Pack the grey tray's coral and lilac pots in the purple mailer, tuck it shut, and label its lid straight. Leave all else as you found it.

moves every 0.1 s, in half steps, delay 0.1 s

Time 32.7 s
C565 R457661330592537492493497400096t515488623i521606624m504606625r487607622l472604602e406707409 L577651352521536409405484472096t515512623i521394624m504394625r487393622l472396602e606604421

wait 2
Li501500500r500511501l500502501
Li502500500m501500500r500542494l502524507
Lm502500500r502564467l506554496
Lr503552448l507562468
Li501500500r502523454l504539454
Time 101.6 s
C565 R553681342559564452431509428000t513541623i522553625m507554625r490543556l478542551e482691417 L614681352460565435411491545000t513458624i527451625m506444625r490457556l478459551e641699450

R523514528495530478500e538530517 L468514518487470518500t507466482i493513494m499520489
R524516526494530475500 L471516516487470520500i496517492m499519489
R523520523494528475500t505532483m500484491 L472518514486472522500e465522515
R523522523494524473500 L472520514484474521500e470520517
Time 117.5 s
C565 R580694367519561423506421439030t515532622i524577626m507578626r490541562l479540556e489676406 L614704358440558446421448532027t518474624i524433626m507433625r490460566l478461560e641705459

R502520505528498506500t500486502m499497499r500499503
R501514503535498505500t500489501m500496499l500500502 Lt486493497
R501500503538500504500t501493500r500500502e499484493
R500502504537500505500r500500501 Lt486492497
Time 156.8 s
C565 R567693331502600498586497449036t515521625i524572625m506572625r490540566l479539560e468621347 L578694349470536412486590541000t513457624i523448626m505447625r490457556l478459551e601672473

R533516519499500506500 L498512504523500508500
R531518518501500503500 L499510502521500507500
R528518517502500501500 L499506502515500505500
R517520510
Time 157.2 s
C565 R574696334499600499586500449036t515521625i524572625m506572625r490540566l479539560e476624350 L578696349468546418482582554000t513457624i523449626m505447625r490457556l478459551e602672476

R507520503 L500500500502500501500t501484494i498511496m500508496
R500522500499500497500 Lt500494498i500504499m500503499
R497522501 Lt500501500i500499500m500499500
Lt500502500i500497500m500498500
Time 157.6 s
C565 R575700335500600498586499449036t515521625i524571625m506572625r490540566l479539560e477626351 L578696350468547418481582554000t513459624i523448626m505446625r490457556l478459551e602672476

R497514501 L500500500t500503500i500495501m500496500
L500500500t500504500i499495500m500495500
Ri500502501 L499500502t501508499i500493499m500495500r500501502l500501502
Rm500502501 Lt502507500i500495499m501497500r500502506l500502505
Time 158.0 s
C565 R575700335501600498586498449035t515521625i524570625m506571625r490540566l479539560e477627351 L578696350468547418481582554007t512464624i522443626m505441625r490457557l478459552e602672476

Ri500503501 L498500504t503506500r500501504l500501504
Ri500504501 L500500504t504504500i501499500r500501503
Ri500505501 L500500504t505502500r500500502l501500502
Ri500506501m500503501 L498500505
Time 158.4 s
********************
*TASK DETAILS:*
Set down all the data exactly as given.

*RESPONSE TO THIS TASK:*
Pack the grey tray's coral and lilac pots in the purple mailer, tuck it shut, and label its lid straight. Leave all else as you found it.

moves every 0.1 s, in half steps, delay 0.1 s

Time 32.7 s
C565 R457661330592537492493497400096t515488623i521606624m504606625r487607622l472604602e406707409 L577651352521536409405484472096t515512623i521394624m504394625r487393622l472396602e606604421

wait 2
Li501500500r500511501l500502501
Li502500500m501500500r500542494l502524507
Lm502500500r502564467l506554496
Lr503552448l507562468
Li501500500r502523454l504539454
Time 101.6 s
C565 R553681342559564452431509428000t513541623i522553625m507554625r490543556l478542551e482691417 L614681352460565435411491545000t513458624i527451625m506444625r490457556l478459551e641699450

R523514528495530478500e538530517 L468514518487470518500t507466482i493513494m499520489
R524516526494530475500 L471516516487470520500i496517492m499519489
R523520523494528475500t505532483m500484491 L472518514486472522500e465522515
R523522523494524473500 L472520514484474521500e470520517
Time 117.5 s
C565 R580694367519561423506421439030t515532622i524577626m507578626r490541562l479540556e489676406 L614704358440558446421448532027t518474624i524433626m507433625r490460566l478461560e641705459

R502520505528498506500t500486502m499497499r500499503
R501514503535498505500t500489501m500496499l500500502 Lt486493497
R501500503538500504500t501493500r500500502e499484493
R500502504537500505500r500500501 Lt486492497
Time 156.8 s
C565 R567693331502600498586497449036t515521625i524572625m506572625r490540566l479539560e468621347 L578694349470536412486590541000t513457624i523448626m505447625r490457556l478459551e601672473

R533516519499500506500 L498512504523500508500
R531518518501500503500 L499510502521500507500
R528518517502500501500 L499506502515500505500
R517520510
Time 157.2 s
C565 R574696334499600499586500449036t515521625i524572625m506572625r490540566l479539560e476624350 L578696349468546418482582554000t513457624i523449626m505447625r490457556l478459551e602672476

R507520503 L500500500502500501500t501484494i498511496m500508496
R500522500499500497500 Lt500494498i500504499m500503499
R497522501 Lt500501500i500499500m500499500
Lt500502500i500497500m500498500
Time 157.6 s
C565 R575700335500600498586499449036t515521625i524571625m506572625r490540566l479539560e477626351 L578696350468547418481582554000t513459624i523448626m505446625r490457556l478459551e602672476

R497514501 L500500500t500503500i500495501m500496500
L500500500t500504500i499495500m500495500
Ri500502501 L499500502t501508499i500493499m500495500r500501502l500501502
Rm500502501 Lt502507500i500495499m501497500r500502506l500502505
Time 158.0 s
C565 R575700335501600498586498449035t515521625i524570625m506571625r490540566l479539560e477627351 L578696350468547418481582554007t512464624i522443626m505441625r490457557l478459552e602672476

Ri500503501 L498500504t503506500r500501504l500501504
Ri500504501 L500500504t504504500i501499500r500501503
Ri500505501 L500500504t505502500r500500502l501500502
Ri500506501m500503501 L498500505
Time 158.4 s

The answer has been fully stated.